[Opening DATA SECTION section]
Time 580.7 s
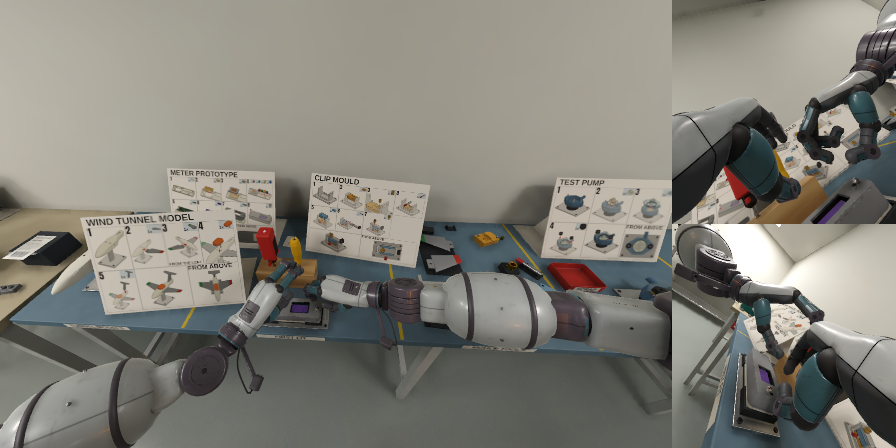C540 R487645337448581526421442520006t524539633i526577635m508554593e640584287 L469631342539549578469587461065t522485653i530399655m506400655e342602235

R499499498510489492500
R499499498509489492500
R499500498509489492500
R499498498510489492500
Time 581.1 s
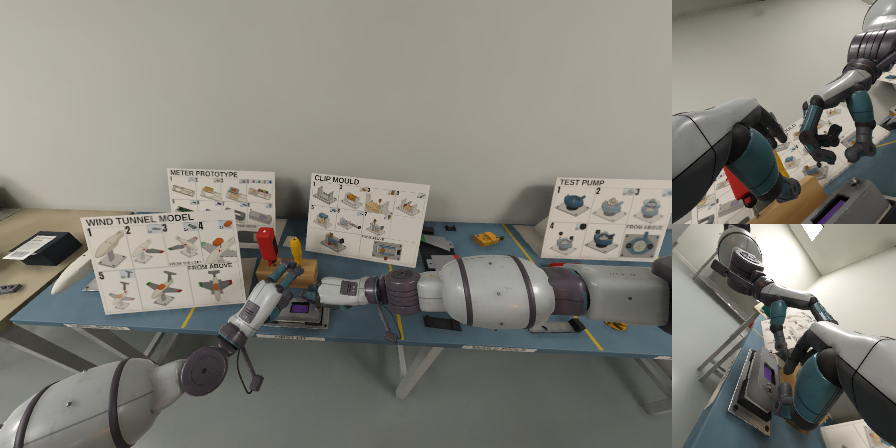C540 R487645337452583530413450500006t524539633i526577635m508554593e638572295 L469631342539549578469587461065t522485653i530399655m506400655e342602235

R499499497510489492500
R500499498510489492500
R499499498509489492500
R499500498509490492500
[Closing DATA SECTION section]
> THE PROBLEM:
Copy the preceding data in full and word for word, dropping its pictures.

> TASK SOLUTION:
Time 580.7 s
C540 R487645337448581526421442520006t524539633i526577635m508554593e640584287 L469631342539549578469587461065t522485653i530399655m506400655e342602235

R499499498510489492500
R499499498509489492500
R499500498509489492500
R499498498510489492500
Time 581.1 s
C540 R487645337452583530413450500006t524539633i526577635m508554593e638572295 L469631342539549578469587461065t522485653i530399655m506400655e342602235

R499499497510489492500
R500499498510489492500
R499499498509489492500
R499500498509490492500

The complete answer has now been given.